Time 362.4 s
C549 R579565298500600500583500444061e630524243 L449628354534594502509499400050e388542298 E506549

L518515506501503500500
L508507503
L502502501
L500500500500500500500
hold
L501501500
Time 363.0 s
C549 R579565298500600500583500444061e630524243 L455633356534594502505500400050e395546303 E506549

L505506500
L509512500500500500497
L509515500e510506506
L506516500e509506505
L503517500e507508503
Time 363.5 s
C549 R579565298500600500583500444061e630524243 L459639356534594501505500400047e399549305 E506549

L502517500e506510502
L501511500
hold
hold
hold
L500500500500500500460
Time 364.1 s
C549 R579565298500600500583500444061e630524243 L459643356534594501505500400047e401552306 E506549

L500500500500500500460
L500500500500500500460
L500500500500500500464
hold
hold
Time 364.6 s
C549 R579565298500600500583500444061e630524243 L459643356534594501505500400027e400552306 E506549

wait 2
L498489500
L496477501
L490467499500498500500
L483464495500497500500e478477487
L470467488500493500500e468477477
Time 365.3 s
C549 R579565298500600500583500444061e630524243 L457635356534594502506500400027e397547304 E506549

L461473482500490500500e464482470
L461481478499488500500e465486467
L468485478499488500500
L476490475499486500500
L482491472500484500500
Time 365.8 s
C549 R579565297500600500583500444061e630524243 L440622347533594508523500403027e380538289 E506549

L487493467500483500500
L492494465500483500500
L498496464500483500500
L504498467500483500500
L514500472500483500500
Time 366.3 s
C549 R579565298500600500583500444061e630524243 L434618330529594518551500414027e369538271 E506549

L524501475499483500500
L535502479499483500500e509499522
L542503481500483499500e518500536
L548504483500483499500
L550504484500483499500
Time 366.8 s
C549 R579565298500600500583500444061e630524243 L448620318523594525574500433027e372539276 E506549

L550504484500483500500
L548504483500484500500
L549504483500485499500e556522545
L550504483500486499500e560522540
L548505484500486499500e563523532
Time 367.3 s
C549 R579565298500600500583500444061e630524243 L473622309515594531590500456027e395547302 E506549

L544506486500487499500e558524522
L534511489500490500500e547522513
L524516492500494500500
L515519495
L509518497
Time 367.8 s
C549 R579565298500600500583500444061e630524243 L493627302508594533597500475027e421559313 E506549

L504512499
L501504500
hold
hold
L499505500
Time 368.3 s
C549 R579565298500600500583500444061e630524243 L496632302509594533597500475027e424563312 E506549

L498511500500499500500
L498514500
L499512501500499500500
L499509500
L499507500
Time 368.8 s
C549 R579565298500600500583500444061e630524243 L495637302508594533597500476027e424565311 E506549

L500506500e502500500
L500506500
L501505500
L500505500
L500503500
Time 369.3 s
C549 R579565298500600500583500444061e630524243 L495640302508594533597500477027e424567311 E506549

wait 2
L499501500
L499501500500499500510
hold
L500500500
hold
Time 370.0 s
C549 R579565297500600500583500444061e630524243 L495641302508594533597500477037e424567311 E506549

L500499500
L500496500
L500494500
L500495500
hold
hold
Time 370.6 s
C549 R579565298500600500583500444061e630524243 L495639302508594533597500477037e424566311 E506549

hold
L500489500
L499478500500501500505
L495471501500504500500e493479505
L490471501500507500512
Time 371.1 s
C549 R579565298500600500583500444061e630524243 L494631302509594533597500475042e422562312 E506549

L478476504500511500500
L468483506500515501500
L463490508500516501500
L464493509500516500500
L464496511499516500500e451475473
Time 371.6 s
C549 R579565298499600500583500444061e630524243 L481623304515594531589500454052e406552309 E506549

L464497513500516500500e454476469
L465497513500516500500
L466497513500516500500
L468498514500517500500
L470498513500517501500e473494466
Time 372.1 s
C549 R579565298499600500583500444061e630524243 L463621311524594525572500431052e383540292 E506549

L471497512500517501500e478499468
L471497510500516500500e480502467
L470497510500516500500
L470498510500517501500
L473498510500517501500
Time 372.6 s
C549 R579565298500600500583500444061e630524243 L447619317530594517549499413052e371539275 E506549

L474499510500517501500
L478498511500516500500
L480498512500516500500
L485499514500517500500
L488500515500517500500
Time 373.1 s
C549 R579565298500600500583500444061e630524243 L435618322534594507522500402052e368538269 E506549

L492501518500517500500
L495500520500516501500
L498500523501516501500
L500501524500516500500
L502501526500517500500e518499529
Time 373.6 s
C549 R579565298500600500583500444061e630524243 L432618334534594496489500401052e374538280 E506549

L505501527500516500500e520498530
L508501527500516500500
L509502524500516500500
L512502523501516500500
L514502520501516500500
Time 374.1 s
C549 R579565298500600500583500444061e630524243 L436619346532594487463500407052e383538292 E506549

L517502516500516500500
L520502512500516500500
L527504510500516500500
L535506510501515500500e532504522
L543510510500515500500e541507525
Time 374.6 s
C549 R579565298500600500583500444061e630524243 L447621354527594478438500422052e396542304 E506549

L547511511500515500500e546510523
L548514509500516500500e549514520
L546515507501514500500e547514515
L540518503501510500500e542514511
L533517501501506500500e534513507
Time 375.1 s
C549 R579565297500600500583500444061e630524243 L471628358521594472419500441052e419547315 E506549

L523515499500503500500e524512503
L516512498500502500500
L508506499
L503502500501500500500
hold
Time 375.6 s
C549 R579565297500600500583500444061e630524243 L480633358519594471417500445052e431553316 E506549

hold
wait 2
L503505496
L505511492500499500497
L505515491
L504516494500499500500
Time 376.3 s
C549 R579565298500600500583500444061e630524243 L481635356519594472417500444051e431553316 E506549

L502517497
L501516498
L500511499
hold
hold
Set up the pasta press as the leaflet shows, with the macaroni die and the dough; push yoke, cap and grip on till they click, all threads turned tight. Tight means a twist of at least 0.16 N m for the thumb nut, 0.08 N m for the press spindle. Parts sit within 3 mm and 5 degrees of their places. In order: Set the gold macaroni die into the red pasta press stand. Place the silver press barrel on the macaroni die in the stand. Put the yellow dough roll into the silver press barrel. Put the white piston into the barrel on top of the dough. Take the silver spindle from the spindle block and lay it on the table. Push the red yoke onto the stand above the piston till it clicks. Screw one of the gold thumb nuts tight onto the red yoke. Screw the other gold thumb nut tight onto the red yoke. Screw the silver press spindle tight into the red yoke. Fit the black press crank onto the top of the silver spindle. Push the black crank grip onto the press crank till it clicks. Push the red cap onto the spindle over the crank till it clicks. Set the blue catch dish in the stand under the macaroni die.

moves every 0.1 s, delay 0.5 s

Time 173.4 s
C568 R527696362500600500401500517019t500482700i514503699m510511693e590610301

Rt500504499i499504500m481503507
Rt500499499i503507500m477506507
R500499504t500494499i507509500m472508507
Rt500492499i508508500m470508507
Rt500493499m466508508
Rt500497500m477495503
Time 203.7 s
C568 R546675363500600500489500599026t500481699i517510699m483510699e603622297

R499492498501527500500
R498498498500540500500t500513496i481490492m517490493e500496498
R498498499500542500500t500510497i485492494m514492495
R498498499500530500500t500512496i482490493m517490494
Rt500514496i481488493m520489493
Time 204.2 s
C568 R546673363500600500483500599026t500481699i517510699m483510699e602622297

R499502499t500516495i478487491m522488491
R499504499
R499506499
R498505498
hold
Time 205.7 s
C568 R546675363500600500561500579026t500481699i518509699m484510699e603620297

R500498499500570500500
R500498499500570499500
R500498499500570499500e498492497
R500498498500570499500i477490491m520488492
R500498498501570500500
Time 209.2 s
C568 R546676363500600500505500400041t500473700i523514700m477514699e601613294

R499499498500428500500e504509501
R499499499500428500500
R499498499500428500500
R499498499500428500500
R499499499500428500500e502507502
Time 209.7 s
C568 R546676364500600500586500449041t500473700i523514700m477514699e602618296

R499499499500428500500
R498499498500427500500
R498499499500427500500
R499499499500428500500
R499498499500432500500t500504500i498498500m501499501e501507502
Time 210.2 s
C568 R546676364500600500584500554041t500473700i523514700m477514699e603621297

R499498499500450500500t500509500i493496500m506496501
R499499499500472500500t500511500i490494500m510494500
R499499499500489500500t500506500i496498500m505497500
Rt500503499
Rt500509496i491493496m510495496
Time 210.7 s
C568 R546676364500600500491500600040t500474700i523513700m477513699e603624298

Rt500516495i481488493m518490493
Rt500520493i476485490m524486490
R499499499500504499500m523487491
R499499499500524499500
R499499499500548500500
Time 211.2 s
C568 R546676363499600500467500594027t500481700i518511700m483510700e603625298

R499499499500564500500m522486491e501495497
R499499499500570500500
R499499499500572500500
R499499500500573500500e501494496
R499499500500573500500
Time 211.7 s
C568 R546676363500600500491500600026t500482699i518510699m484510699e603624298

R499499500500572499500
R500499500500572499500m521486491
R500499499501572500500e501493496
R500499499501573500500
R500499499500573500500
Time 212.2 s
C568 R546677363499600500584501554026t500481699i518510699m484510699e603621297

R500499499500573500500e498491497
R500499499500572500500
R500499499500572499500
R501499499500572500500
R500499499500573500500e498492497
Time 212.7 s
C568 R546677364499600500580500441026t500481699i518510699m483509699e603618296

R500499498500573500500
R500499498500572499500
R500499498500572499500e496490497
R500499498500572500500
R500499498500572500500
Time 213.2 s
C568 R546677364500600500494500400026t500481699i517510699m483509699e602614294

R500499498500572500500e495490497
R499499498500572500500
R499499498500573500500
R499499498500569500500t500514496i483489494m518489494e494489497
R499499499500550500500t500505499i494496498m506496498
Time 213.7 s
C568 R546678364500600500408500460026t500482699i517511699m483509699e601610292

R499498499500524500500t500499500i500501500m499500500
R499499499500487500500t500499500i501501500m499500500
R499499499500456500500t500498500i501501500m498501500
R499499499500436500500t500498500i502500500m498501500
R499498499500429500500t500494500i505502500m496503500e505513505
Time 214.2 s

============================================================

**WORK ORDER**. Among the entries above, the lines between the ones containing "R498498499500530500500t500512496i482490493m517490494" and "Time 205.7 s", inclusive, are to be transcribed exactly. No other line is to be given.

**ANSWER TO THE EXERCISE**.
R498498499500530500500t500512496i482490493m517490494
Rt500514496i481488493m520489493
Time 204.2 s
C568 R546673363500600500483500599026t500481699i517510699m483510699e602622297

R499502499t500516495i478487491m522488491
R499504499
R499506499
R498505498
hold
Time 205.7 s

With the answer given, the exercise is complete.